PAK1 as a therapeutic target

Abstract

Importance of the field: P21-activated kinases (PAKs) are involved in multiple signal transduction pathways in mammalian cells. PAKs, and PAK1 in particular, play a role in such disorders as cancer, mental retardation and allergy. Cell motility, survival and proliferation, the organization and function of cytoskeleton and extracellular matrix, transcription and translation are among the processes affected by PAK1.

Areas covered in this review: We discuss the mechanisms that control PAK1 activity, its involvement in physiological and pathophysiological processes, the benefits and the drawbacks of the current tools to regulate PAK1 activity, the evidence that suggests PAK1 as a therapeutic target and the likely directions of future research.

What the reader will gain: The reader will gain a better knowledge and understanding of the areas described above.

Take home message: PAK1 is a promising therapeutic target in cancer and allergen-induced disorders. Its suitability as a target in vascular, neurological and infectious diseases remains ambiguous.
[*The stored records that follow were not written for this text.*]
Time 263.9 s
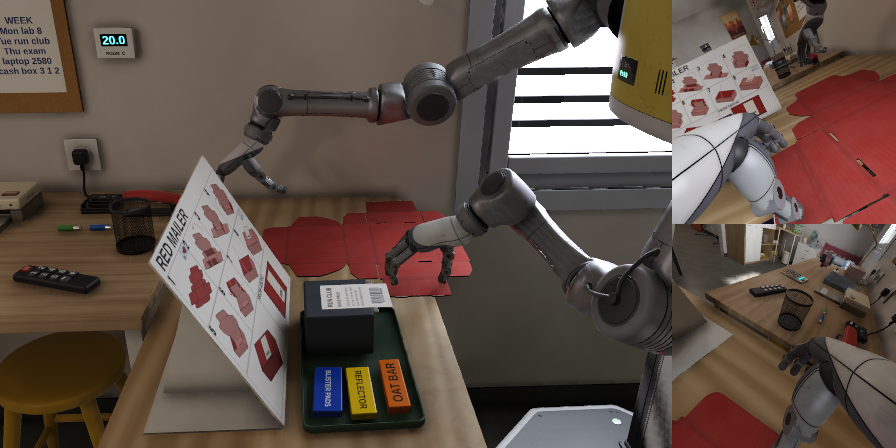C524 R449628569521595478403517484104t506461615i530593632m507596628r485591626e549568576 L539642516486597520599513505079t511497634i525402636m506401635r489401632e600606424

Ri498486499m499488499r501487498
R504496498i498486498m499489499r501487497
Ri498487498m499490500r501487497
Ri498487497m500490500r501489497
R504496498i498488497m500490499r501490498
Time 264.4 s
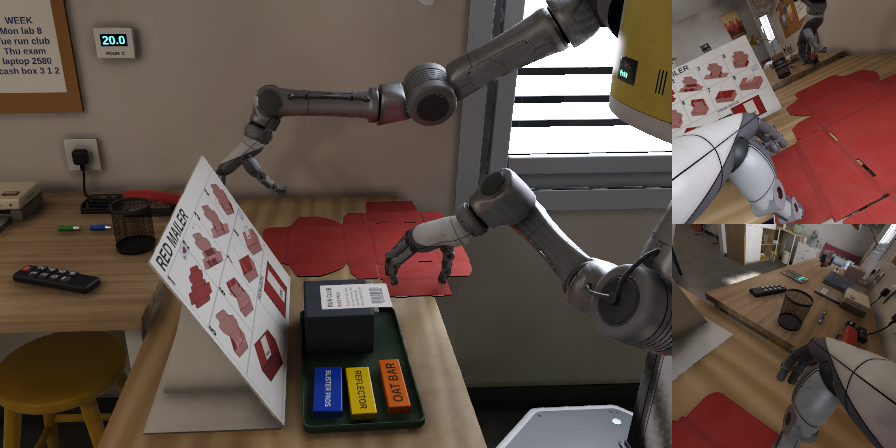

Further advancement of this field requires progress on such issues as the development of specific and clinically acceptable inhibitors, the choice between targeting one or multiple PAK isoforms, elucidation of the individual roles of PAK1 targets and the mechanisms that may circumvent inhibition of PAK1.

Figure 1. Relative expression of PAK-1 mRNA in human tissue

Oligonucleotide microarray hybridization data has been obtained from www.biogps.com. Relative signal intensity values are depicted in arbitrary units with ranges.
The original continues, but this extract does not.